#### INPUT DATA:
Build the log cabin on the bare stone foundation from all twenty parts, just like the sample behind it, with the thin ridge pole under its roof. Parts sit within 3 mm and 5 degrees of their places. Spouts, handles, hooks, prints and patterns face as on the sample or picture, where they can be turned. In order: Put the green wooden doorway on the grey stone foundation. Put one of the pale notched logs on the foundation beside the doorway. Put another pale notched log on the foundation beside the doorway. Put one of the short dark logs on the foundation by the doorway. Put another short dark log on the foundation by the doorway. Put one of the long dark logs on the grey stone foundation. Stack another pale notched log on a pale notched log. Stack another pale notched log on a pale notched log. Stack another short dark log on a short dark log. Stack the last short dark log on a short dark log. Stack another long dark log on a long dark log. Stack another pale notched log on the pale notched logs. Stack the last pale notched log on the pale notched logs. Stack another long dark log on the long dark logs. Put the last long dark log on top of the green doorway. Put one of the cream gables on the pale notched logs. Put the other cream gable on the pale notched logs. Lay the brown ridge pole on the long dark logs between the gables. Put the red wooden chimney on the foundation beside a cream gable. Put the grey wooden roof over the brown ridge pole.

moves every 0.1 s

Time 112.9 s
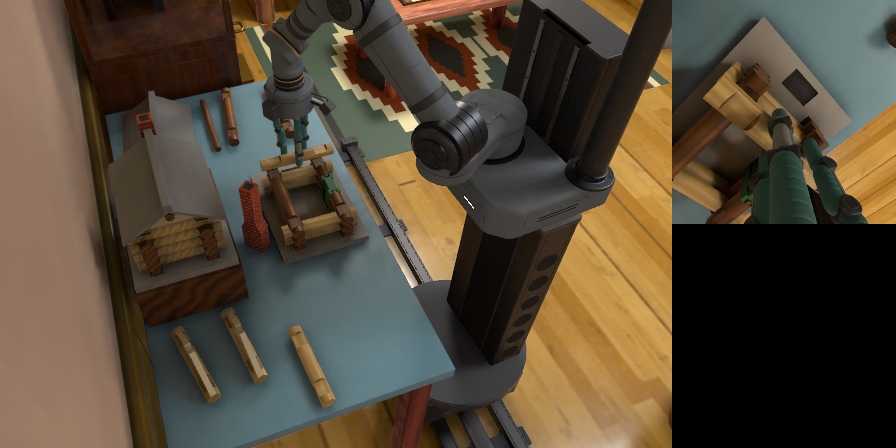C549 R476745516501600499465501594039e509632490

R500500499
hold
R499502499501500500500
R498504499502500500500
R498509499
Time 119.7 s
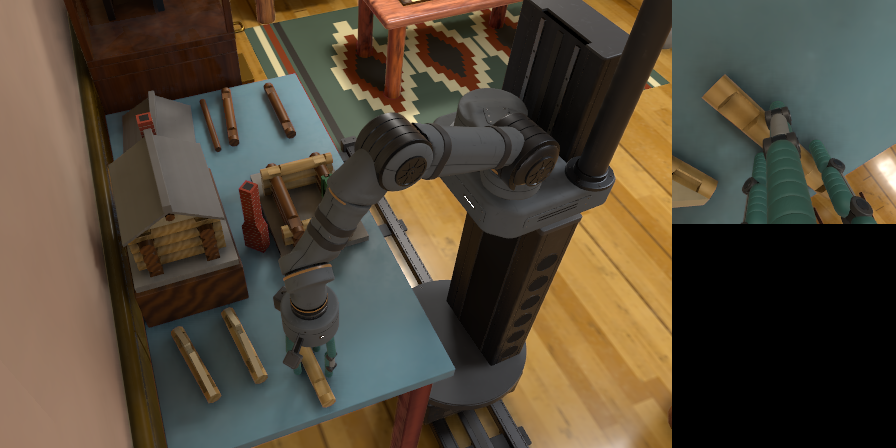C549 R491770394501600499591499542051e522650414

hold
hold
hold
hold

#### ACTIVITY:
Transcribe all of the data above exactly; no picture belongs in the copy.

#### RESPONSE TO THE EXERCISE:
Build the log cabin on the bare stone foundation from all twenty parts, just like the sample behind it, with the thin ridge pole under its roof. Parts sit within 3 mm and 5 degrees of their places. Spouts, handles, hooks, prints and patterns face as on the sample or picture, where they can be turned. In order: Put the green wooden doorway on the grey stone foundation. Put one of the pale notched logs on the foundation beside the doorway. Put another pale notched log on the foundation beside the doorway. Put one of the short dark logs on the foundation by the doorway. Put another short dark log on the foundation by the doorway. Put one of the long dark logs on the grey stone foundation. Stack another pale notched log on a pale notched log. Stack another pale notched log on a pale notched log. Stack another short dark log on a short dark log. Stack the last short dark log on a short dark log. Stack another long dark log on a long dark log. Stack another pale notched log on the pale notched logs. Stack the last pale notched log on the pale notched logs. Stack another long dark log on the long dark logs. Put the last long dark log on top of the green doorway. Put one of the cream gables on the pale notched logs. Put the other cream gable on the pale notched logs. Lay the brown ridge pole on the long dark logs between the gables. Put the red wooden chimney on the foundation beside a cream gable. Put the grey wooden roof over the brown ridge pole.

moves every 0.1 s

Time 112.9 s
C549 R476745516501600499465501594039e509632490

R500500499
hold
R499502499501500500500
R498504499502500500500
R498509499
Time 119.7 s
C549 R491770394501600499591499542051e522650414

hold
hold
hold
hold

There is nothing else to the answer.